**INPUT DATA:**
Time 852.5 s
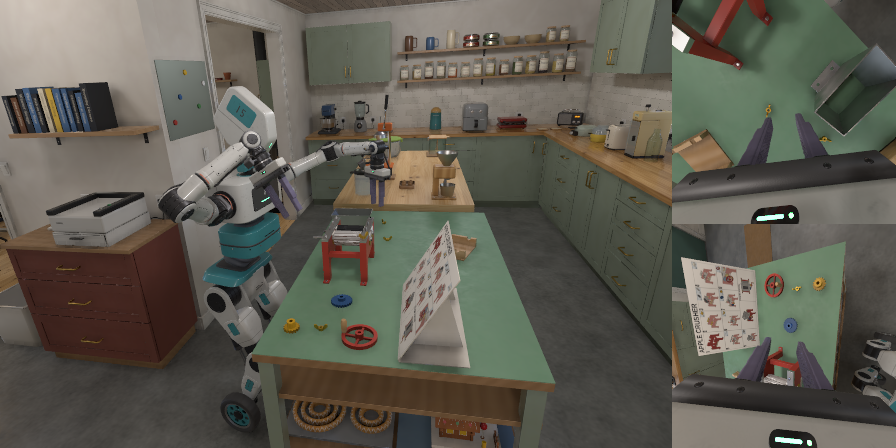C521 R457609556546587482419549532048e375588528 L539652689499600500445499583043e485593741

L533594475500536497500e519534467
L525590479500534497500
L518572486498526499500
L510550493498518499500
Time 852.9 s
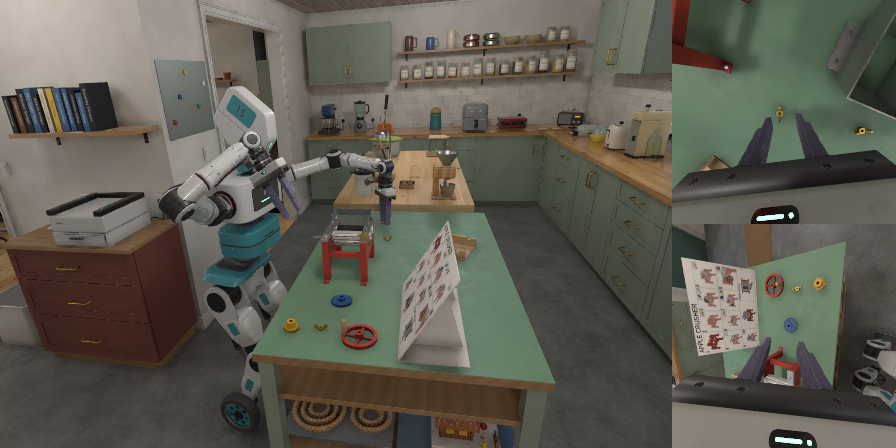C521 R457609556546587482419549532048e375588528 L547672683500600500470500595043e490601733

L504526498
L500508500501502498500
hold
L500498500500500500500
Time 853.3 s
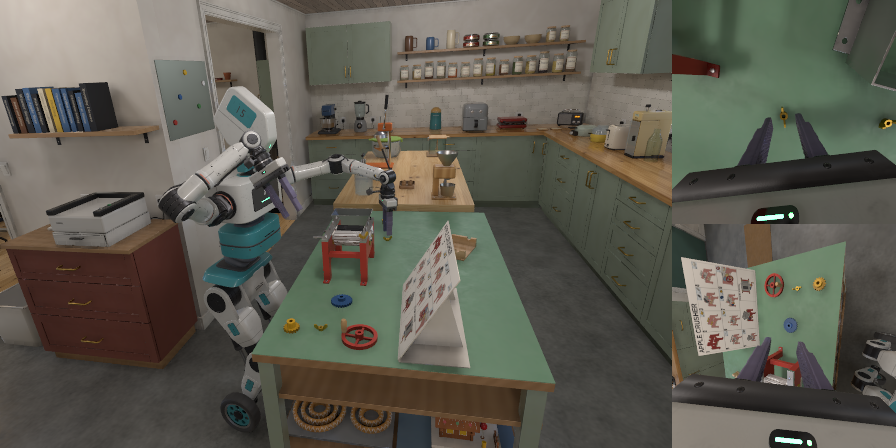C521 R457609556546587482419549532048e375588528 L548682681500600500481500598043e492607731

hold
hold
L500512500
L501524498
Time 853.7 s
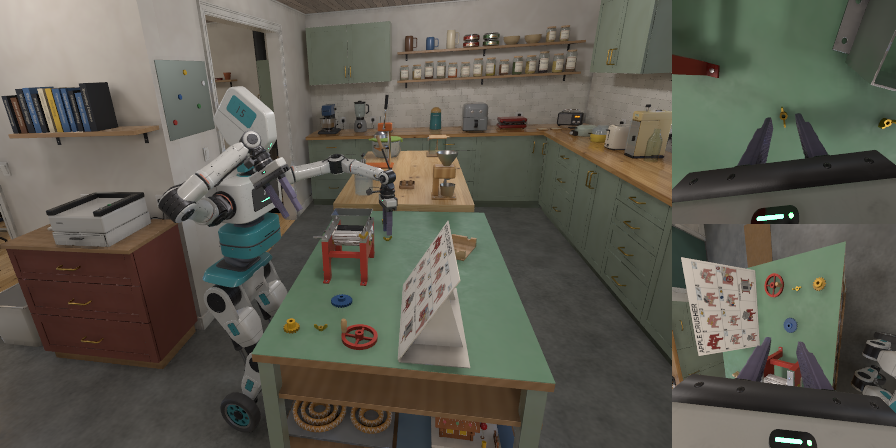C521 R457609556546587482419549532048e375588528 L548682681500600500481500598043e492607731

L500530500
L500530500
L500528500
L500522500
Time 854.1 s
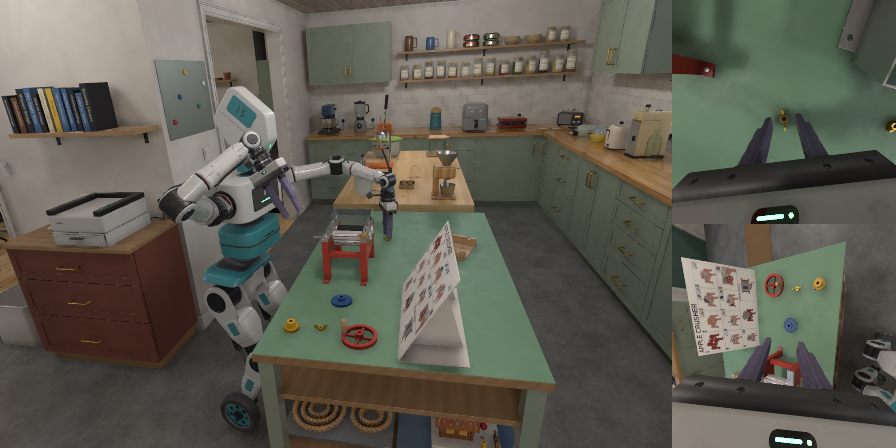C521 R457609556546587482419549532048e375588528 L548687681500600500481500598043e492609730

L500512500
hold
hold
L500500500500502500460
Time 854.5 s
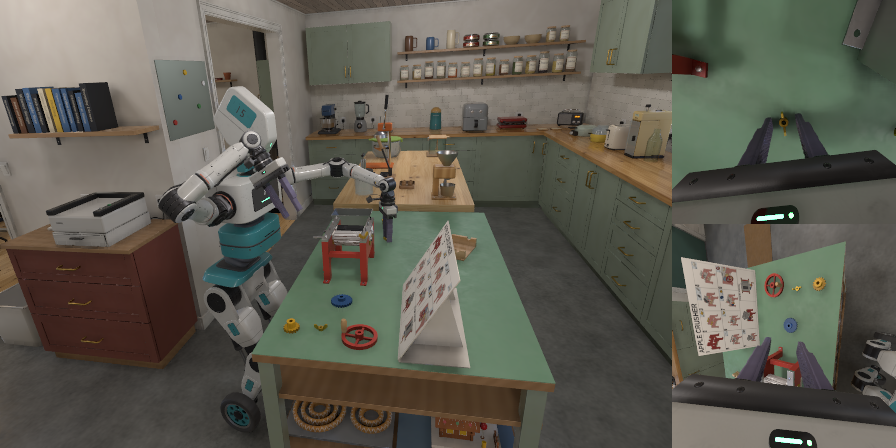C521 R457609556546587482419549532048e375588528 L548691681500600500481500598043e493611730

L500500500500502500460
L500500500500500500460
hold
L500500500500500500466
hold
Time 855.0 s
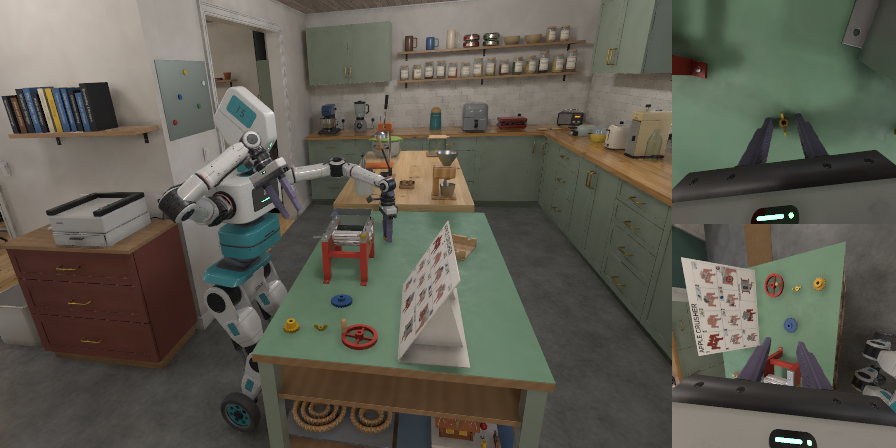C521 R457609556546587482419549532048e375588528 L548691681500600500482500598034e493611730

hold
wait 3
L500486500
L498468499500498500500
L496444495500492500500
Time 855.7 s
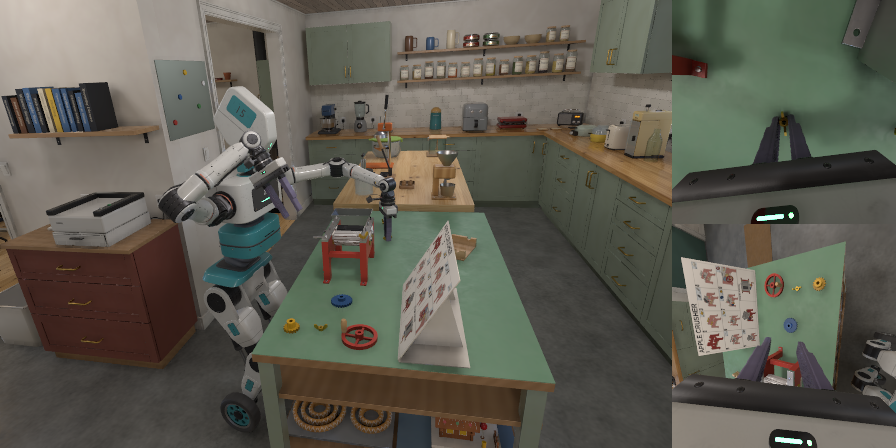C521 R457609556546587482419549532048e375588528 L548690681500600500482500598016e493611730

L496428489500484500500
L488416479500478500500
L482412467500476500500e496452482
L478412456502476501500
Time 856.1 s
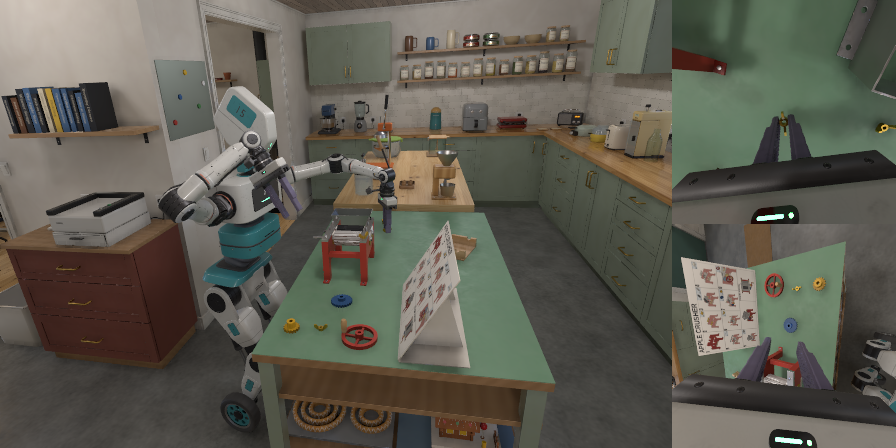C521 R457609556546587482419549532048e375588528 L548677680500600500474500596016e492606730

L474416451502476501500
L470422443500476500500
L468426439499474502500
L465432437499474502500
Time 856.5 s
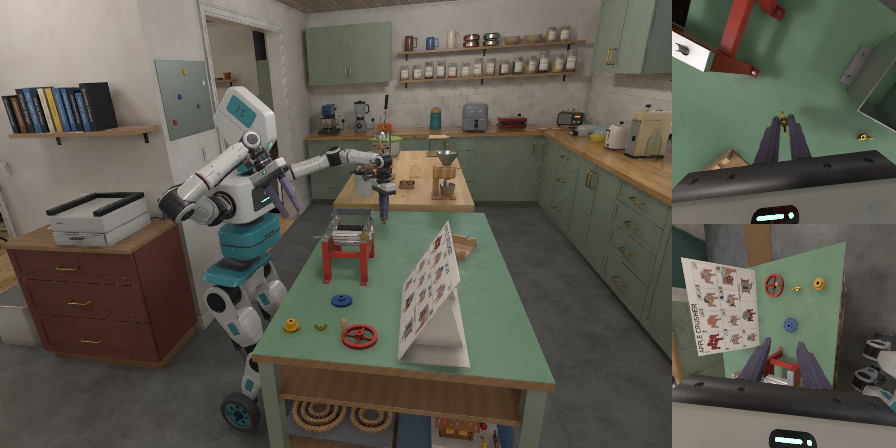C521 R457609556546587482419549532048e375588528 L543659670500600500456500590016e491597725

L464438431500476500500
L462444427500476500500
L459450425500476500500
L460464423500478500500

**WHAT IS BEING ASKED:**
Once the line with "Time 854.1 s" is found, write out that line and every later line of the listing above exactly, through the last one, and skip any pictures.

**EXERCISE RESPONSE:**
Time 854.1 s
C521 R457609556546587482419549532048e375588528 L548687681500600500481500598043e492609730

L500512500
hold
hold
L500500500500502500460
Time 854.5 s
C521 R457609556546587482419549532048e375588528 L548691681500600500481500598043e493611730

L500500500500502500460
L500500500500500500460
hold
L500500500500500500466
hold
Time 855.0 s
C521 R457609556546587482419549532048e375588528 L548691681500600500482500598034e493611730

hold
wait 3
L500486500
L498468499500498500500
L496444495500492500500
Time 855.7 s
C521 R457609556546587482419549532048e375588528 L548690681500600500482500598016e493611730

L496428489500484500500
L488416479500478500500
L482412467500476500500e496452482
L478412456502476501500
Time 856.1 s
C521 R457609556546587482419549532048e375588528 L548677680500600500474500596016e492606730

L474416451502476501500
L470422443500476500500
L468426439499474502500
L465432437499474502500
Time 856.5 s
C521 R457609556546587482419549532048e375588528 L543659670500600500456500590016e491597725

L464438431500476500500
L462444427500476500500
L459450425500476500500
L460464423500478500500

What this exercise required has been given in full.